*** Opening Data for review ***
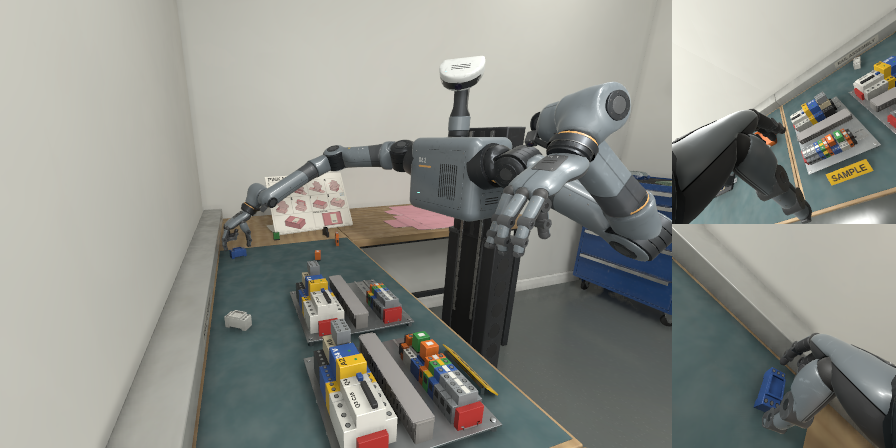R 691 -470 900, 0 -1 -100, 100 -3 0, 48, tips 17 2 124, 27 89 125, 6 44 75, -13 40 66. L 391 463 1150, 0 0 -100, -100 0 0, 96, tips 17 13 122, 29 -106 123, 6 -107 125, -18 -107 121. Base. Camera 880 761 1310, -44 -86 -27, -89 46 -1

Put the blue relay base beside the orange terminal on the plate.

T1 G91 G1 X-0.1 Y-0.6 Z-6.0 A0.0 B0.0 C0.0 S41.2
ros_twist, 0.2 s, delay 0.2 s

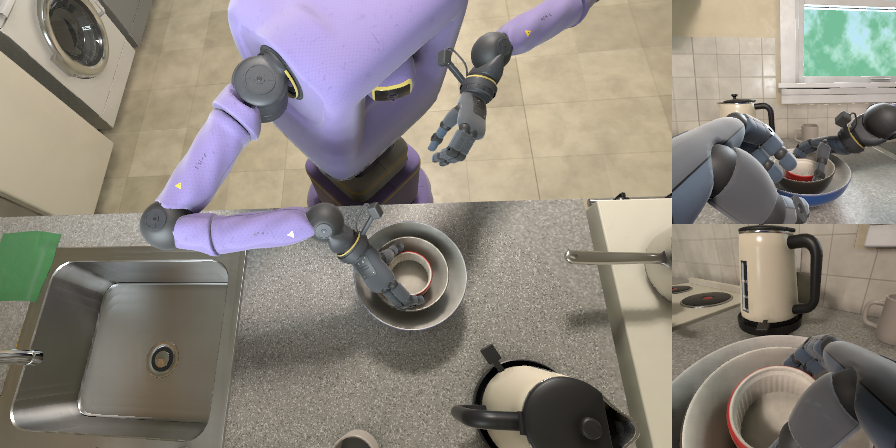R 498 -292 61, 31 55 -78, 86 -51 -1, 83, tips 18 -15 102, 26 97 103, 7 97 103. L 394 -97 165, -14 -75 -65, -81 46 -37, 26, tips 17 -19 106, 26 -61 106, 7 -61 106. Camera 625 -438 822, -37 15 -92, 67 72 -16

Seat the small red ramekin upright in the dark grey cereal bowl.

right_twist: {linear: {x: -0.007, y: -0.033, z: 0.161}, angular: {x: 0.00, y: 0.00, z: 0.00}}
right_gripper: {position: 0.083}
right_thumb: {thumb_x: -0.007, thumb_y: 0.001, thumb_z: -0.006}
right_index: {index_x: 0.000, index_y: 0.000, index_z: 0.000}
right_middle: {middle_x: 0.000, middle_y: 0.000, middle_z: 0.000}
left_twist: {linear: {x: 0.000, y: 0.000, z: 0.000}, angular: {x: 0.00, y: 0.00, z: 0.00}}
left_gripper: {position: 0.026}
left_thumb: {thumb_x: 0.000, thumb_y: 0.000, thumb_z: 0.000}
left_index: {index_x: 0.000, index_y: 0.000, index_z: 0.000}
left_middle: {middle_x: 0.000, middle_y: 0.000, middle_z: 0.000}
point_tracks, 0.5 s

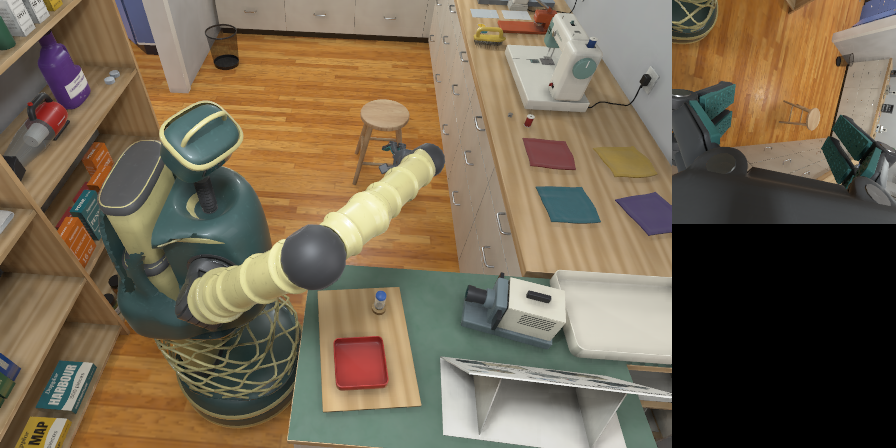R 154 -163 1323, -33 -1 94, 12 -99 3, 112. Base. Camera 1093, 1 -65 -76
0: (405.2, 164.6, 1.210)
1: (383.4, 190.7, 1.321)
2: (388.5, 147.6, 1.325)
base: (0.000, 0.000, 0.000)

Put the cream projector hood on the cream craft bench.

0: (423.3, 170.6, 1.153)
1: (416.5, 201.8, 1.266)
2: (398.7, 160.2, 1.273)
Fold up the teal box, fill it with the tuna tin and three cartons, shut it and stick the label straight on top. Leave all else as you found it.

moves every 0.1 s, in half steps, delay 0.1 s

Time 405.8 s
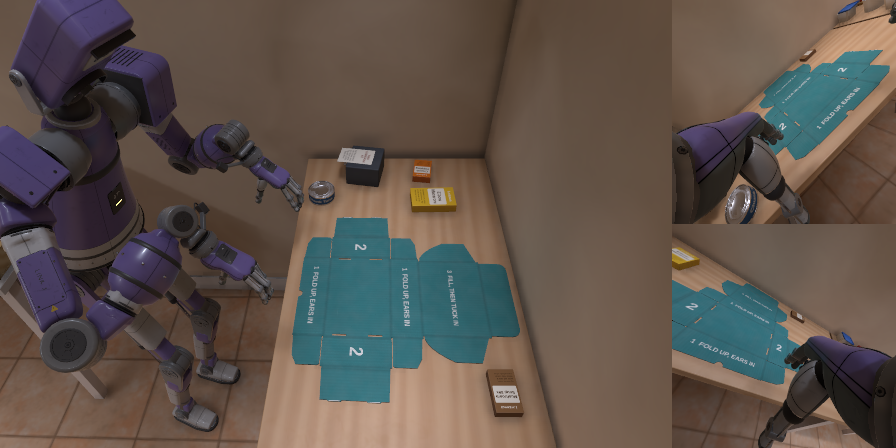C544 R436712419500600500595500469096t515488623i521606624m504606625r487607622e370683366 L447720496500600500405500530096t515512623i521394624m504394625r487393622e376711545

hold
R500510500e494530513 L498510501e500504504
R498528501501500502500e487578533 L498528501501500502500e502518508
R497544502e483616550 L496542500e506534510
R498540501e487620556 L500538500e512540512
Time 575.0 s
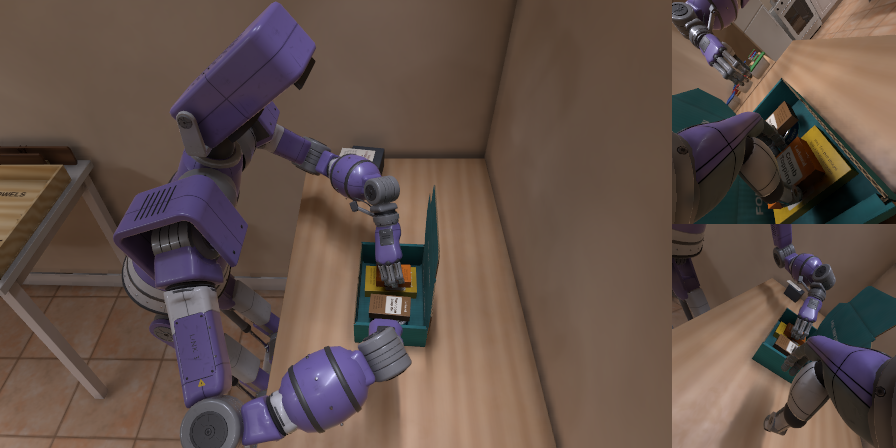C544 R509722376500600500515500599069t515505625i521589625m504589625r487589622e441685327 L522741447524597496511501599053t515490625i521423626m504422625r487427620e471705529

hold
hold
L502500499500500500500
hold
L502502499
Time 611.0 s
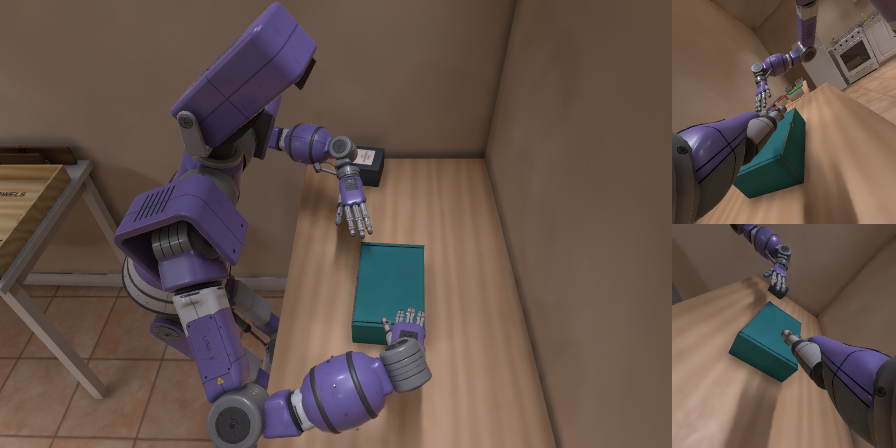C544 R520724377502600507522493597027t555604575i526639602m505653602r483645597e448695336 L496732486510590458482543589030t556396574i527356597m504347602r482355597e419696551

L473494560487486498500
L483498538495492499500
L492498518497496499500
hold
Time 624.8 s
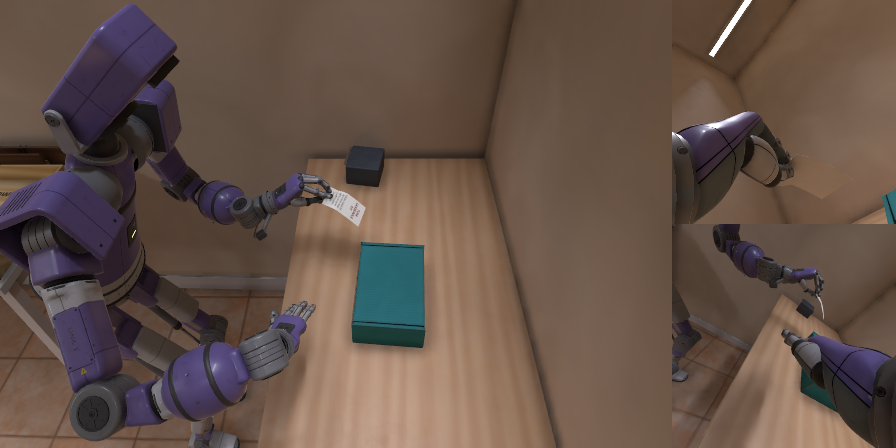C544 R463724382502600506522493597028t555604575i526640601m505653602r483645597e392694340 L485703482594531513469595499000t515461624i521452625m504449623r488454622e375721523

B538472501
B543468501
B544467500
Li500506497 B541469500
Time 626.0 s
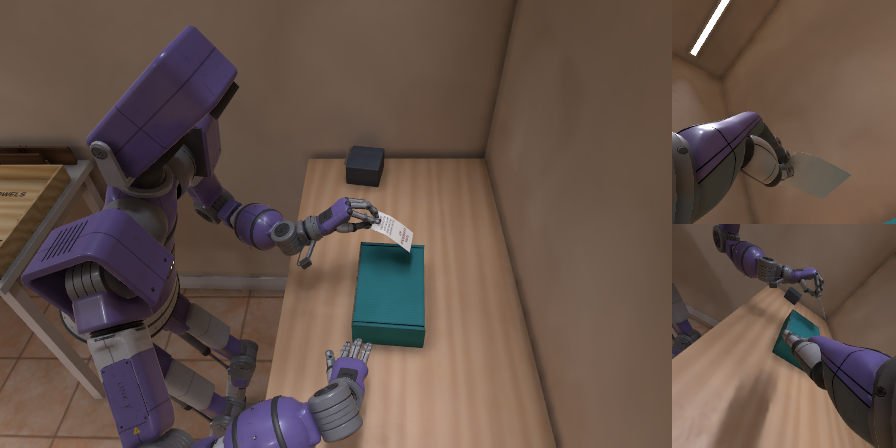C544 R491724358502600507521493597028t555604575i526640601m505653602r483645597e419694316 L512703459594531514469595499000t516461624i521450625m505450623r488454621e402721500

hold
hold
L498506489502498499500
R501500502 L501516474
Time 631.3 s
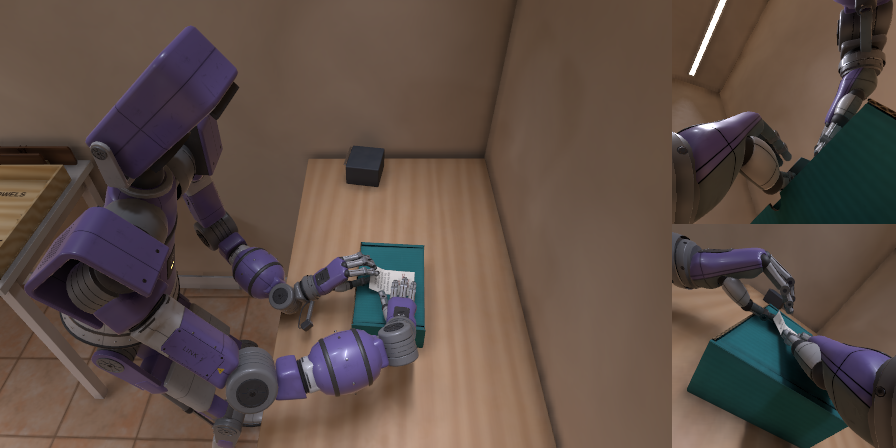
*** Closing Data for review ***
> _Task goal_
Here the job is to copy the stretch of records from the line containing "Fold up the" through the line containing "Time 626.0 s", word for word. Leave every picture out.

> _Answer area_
Fold up the teal box, fill it with the tuna tin and three cartons, shut it and stick the label straight on top. Leave all else as you found it.

moves every 0.1 s, in half steps, delay 0.1 s

Time 405.8 s
C544 R436712419500600500595500469096t515488623i521606624m504606625r487607622e370683366 L447720496500600500405500530096t515512623i521394624m504394625r487393622e376711545

hold
R500510500e494530513 L498510501e500504504
R498528501501500502500e487578533 L498528501501500502500e502518508
R497544502e483616550 L496542500e506534510
R498540501e487620556 L500538500e512540512
Time 575.0 s
C544 R509722376500600500515500599069t515505625i521589625m504589625r487589622e441685327 L522741447524597496511501599053t515490625i521423626m504422625r487427620e471705529

hold
hold
L502500499500500500500
hold
L502502499
Time 611.0 s
C544 R520724377502600507522493597027t555604575i526639602m505653602r483645597e448695336 L496732486510590458482543589030t556396574i527356597m504347602r482355597e419696551

L473494560487486498500
L483498538495492499500
L492498518497496499500
hold
Time 624.8 s
C544 R463724382502600506522493597028t555604575i526640601m505653602r483645597e392694340 L485703482594531513469595499000t515461624i521452625m504449623r488454622e375721523

B538472501
B543468501
B544467500
Li500506497 B541469500
Time 626.0 s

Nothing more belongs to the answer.